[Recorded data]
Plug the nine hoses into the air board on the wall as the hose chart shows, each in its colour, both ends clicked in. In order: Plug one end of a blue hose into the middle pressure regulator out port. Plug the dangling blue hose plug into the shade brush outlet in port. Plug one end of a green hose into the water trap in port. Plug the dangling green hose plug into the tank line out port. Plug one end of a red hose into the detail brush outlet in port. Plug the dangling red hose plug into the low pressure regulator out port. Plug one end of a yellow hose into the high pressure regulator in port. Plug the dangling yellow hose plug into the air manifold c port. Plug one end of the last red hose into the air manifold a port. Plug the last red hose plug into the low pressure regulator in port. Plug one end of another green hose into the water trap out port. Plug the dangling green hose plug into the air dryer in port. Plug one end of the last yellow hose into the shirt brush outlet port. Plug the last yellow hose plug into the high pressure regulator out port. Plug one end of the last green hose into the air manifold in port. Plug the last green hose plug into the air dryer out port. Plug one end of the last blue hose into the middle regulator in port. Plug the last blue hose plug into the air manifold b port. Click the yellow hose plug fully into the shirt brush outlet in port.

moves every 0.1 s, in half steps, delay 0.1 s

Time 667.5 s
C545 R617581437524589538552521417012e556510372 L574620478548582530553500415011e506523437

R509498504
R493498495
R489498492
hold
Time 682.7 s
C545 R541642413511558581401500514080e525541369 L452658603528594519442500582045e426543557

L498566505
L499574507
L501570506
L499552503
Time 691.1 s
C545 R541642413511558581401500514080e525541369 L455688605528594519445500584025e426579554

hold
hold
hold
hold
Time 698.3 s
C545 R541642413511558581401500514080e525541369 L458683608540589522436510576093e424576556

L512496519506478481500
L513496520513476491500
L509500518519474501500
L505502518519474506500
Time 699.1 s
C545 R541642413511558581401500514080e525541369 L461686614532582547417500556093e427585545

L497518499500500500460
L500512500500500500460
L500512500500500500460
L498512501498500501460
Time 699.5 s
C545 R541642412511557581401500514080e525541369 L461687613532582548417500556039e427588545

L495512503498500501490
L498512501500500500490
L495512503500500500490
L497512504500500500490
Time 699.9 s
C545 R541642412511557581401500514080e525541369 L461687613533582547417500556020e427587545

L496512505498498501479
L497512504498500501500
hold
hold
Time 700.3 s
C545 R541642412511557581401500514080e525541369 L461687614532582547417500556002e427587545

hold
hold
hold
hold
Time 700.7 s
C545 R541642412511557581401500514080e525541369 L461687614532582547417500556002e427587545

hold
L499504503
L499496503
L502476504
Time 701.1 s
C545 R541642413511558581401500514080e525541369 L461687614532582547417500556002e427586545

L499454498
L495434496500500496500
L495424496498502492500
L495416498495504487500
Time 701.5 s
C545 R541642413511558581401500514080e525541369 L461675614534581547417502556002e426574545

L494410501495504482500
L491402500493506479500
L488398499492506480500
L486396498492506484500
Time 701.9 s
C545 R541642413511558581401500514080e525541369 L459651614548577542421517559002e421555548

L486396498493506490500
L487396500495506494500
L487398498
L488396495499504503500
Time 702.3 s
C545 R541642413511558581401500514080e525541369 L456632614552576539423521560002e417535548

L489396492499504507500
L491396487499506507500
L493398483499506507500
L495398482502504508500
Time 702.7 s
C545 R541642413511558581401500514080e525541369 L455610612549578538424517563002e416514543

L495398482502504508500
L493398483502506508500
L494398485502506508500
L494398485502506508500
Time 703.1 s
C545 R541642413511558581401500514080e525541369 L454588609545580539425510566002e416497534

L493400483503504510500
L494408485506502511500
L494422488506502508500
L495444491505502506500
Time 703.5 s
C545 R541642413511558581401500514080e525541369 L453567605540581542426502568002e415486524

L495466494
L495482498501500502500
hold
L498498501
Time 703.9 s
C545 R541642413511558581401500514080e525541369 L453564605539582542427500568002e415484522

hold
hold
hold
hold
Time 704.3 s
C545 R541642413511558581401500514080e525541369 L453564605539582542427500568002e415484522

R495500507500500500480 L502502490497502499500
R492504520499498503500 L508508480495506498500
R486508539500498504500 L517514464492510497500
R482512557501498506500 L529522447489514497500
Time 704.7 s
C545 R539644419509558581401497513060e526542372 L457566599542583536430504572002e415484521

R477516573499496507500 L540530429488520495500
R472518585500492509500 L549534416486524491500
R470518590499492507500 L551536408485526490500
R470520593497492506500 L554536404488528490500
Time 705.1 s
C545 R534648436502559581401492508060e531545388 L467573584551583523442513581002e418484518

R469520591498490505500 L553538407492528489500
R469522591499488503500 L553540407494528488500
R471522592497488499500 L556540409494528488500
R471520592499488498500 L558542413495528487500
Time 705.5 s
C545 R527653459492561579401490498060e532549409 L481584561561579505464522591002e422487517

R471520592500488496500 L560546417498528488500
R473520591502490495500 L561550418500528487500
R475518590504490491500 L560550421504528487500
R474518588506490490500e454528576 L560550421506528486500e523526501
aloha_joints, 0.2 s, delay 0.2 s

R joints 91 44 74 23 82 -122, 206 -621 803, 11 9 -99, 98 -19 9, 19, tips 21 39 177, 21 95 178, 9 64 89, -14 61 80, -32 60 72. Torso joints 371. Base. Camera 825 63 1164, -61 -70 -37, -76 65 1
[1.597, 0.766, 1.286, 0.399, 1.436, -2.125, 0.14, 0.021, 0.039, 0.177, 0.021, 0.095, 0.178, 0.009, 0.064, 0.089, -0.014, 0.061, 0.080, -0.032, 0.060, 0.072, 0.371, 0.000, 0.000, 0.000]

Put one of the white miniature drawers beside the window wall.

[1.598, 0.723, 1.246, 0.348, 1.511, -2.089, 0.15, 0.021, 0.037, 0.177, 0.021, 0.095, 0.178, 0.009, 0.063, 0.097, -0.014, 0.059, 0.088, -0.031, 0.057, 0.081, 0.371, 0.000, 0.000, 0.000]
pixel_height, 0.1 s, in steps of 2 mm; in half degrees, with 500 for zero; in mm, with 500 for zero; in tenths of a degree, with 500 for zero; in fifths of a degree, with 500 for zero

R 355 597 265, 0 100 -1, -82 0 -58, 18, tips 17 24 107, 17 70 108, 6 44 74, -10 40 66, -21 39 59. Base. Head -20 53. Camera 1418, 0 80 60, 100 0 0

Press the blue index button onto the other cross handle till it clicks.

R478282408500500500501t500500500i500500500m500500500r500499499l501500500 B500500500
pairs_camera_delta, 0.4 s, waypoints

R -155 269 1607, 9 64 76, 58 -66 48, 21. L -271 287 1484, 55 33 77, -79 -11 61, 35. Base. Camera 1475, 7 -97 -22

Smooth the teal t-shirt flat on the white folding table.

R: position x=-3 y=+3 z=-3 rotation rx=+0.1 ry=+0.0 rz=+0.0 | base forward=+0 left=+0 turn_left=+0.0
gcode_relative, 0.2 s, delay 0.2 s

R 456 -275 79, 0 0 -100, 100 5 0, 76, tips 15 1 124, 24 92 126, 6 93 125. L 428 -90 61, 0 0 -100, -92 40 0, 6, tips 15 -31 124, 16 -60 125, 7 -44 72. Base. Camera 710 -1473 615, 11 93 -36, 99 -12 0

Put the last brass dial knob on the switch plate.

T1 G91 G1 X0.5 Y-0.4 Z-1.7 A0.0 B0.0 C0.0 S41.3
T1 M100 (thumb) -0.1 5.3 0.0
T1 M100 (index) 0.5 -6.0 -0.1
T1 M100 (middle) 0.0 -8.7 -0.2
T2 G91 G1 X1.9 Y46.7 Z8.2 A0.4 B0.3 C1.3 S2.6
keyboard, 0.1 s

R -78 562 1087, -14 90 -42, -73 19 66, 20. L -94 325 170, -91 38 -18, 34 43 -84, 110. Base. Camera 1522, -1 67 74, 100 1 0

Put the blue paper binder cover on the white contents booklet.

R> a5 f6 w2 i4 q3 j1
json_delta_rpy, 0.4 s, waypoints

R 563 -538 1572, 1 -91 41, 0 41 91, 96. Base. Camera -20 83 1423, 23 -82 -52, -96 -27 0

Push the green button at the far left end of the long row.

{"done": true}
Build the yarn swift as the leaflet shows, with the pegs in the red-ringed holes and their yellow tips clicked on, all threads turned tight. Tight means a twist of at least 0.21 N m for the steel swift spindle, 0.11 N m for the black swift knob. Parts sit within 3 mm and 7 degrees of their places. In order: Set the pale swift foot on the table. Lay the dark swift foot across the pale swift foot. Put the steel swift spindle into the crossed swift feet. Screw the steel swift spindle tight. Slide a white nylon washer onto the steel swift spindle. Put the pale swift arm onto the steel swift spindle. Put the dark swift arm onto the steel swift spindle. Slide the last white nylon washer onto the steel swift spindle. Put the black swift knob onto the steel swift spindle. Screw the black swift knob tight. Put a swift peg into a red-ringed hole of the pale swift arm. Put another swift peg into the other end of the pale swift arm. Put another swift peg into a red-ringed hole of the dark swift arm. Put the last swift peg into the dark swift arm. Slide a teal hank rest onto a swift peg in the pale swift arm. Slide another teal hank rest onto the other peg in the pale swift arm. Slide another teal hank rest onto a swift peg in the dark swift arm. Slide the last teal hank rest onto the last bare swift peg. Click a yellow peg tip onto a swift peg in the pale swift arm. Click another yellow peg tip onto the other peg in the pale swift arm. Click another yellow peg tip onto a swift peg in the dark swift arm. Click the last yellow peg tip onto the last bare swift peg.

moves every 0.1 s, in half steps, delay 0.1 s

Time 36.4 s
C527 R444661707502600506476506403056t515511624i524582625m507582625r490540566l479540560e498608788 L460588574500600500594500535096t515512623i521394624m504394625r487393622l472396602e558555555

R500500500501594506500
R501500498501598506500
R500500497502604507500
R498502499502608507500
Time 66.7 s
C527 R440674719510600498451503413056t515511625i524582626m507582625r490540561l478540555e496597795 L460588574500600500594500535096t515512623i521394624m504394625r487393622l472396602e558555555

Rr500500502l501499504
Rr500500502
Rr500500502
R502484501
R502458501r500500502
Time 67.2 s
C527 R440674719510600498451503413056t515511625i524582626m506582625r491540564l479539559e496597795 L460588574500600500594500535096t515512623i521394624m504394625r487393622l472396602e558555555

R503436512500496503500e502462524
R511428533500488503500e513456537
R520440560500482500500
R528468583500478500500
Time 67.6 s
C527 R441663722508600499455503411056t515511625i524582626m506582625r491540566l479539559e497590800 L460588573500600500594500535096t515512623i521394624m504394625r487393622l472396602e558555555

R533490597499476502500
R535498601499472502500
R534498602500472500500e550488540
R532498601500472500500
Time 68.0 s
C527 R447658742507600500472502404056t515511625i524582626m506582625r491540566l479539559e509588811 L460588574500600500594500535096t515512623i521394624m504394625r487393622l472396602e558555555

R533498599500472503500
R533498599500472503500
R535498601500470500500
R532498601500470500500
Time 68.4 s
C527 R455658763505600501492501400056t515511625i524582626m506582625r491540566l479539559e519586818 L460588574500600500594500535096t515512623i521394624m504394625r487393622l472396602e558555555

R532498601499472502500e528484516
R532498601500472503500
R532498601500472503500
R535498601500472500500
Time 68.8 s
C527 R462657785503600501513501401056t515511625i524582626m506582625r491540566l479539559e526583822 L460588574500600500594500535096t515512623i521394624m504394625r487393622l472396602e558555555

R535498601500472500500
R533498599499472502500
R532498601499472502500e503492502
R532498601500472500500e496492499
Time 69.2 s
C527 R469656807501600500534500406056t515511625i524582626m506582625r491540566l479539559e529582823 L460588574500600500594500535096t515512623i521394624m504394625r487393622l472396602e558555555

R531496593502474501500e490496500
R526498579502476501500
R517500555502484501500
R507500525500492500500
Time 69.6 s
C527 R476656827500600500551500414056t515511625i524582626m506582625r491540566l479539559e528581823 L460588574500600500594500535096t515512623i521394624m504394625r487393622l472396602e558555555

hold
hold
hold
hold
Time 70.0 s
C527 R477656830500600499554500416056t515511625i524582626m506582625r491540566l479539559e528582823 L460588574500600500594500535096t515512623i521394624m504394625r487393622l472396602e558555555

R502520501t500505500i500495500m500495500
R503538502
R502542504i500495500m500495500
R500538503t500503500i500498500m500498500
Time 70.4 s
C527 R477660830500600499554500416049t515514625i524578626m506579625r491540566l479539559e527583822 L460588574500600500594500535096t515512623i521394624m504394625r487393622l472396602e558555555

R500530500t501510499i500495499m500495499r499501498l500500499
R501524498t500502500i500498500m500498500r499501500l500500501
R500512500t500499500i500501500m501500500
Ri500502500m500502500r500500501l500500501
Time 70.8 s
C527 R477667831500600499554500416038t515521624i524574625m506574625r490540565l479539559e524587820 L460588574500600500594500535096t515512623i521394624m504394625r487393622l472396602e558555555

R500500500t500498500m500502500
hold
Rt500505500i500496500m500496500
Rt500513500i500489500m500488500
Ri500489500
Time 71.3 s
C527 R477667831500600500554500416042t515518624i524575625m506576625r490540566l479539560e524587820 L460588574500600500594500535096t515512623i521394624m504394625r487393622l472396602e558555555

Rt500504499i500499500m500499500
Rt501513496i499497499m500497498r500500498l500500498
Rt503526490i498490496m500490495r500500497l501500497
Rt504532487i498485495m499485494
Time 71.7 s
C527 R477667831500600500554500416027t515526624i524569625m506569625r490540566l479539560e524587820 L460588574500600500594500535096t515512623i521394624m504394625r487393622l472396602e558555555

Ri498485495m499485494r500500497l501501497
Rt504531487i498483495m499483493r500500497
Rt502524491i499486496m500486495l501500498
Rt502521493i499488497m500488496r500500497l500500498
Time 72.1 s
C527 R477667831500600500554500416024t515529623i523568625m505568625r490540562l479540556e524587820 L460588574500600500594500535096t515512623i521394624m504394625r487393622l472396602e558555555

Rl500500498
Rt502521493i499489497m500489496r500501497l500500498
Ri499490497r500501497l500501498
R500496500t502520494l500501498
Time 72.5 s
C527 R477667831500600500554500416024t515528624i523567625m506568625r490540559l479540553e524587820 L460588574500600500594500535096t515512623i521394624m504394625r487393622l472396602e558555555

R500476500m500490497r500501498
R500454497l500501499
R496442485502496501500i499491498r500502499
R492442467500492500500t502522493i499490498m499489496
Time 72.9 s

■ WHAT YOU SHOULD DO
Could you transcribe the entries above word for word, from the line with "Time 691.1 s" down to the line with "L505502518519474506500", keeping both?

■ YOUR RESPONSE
Time 691.1 s
C545 R541642413511558581401500514080e525541369 L455688605528594519445500584025e426579554

hold
hold
hold
hold
Time 698.3 s
C545 R541642413511558581401500514080e525541369 L458683608540589522436510576093e424576556

L512496519506478481500
L513496520513476491500
L509500518519474501500
L505502518519474506500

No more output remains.